Given that the nocebo effect can prompt non-adherence, which can have far-reaching consequences for a patient and healthcare systems [11], it is recommended that HCPs employ interventions to help minimize these effects from occurring. Invariably, owing to time restrictions in a busy clinic, it can be challenging to perform a thorough patient–physician discussion to ensure informed shared decision-making and reduce the likelihood of a nocebo effect from occurring. However, various strategies can be implemented in the clinic to help informed decision-making and negate the nocebo effect, including identifying patients at high risk, determining patient expectations of adverse events and providing reassurance if these are excessive, tailoring information to only provide pertinent details to the patient (Fig. 2) [7], reducing exposure of the patient to others experiencing side effects, and educating the patient on nocebo effects using case studies [25, 39]. Physicians should consider implementing motivational interviewing techniques into the clinic by subtly guiding the patient to think about and verbally express their reasons for and against change, so that the patient is making an informed and considered choice, which is likely to help reduce the nocebo effect [40]. In addition, any HCP who talks to patients about the potential use of a biosimilar must themselves feel fully confident and capable of transferring this confidence, and help a patient make an informed shared decision, without unintended negative suggestions, which may trigger an inappropriate negative bias and a nocebo response.
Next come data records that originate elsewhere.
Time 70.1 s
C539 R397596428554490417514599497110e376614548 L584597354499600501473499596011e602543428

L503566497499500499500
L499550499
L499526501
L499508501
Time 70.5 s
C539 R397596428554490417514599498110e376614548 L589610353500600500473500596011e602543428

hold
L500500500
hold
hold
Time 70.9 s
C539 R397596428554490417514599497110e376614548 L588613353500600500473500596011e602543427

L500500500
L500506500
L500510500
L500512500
Information on biosimilars is now available from several distinct sources that help to inform and build HCP confidence when making informed shared treatment decisions with their patients. This includes data from clinical trials, data from large observational registries, data from individual case studies, institutional experiences, and information guides released by regulatory bodies [14]. Well-informed HCPs who are aware of these data are more likely to become confident and then be able to transfer this confidence in biosimilar medication to their patients, resulting in patient confidence regarding their choice, whether they eventually choose to switch or not, which should alleviate the nocebo effect (Fig. 3). Emerging research has shown how influential patient–physician interaction is on the perception of efficacy and safety of biosimilars, as it is with other therapies. For example, researchers at the Parker Institute, Denmark, have identified strong barriers and facilitators to the patient experience and highlighted patient–physician interaction as critical to ensure perceived treatment value for the patient. They highlighted that when treatment discussions with patients occur, it is important to appreciate that single biased words and gestures can have a significant impact and should be avoided to ensure minimal negative instructions and negative therapeutic context [39].
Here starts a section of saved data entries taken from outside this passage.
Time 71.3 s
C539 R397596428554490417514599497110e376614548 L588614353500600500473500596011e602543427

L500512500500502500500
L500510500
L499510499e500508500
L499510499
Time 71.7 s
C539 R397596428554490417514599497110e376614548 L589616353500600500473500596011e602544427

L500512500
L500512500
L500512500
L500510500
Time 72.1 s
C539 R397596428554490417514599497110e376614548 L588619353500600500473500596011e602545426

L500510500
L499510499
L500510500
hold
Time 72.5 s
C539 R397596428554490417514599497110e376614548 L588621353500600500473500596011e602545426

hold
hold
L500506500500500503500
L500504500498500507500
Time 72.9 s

Similarly, a recent open-label study compared the effects of switching patients with a rheumatic disease from a reference product to a biosimilar agent (infliximab to CT-P13 in 2016 and etanercept to SB4 in 2017) using different communication strategies, including: notifying all patients at the same time; clearly informing patients about the reasons for the switch; providing ‘soft skills’ training for rheumatology and pharmacy staff to help them moderate patient concerns; and openly discussing possible nocebo effects [20]. They found that this led to higher patient acceptance and persistence rates compared with patients who did not receive this enhanced communication strategy [20]. Further real-world data also show that comprehensive patient education and support (including face-to-face discussions; provision of patient information sheets on drug switch and biosimilars; access to a helpline number and regular clinical reviews) during the switch to a biosimilar product resulted in higher acceptance of these agents by patients, which may also help reduce the nocebo effect [30, 41].